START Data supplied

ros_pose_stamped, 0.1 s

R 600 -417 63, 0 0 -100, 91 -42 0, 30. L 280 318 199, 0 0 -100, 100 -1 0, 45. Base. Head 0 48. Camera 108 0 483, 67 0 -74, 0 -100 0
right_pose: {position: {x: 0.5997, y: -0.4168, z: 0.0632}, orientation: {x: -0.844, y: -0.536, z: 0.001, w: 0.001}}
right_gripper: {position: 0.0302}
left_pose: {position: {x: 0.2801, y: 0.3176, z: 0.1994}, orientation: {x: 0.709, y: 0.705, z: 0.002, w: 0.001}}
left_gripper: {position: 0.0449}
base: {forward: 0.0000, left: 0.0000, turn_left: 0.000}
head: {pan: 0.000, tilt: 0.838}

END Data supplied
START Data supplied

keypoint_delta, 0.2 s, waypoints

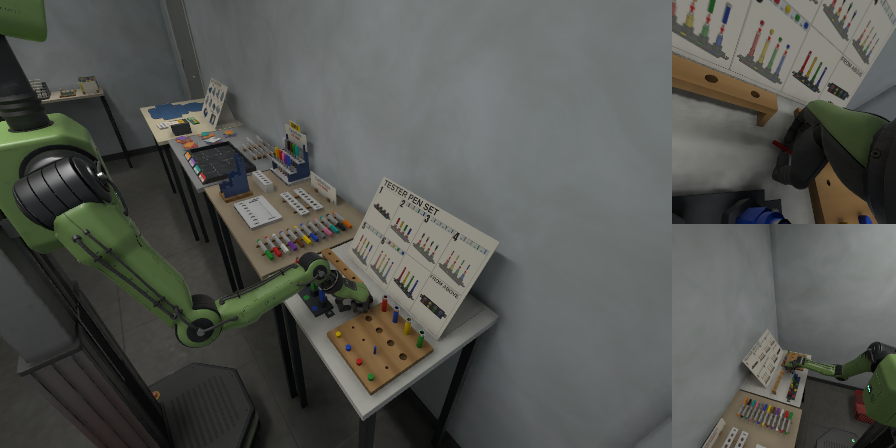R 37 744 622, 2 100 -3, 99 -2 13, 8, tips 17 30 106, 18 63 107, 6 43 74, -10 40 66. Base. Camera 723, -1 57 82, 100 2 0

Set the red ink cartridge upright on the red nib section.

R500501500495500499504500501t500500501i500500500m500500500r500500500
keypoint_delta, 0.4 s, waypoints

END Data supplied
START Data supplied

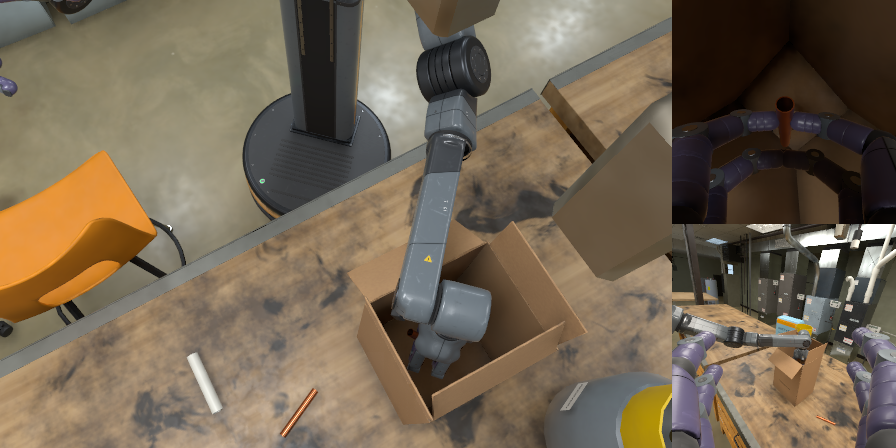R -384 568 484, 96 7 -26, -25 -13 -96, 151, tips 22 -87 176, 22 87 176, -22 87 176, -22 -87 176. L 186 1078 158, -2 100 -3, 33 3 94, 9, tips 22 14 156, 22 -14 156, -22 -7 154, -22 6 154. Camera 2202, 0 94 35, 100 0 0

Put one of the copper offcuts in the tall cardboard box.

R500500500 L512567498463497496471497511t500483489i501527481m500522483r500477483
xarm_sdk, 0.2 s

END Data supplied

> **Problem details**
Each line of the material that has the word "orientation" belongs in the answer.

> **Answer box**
right_pose: {position: {x: 0.5997, y: -0.4168, z: 0.0632}, orientation: {x: -0.844, y: -0.536, z: 0.001, w: 0.001}}
left_pose: {position: {x: 0.2801, y: 0.3176, z: 0.1994}, orientation: {x: 0.709, y: 0.705, z: 0.002, w: 0.001}}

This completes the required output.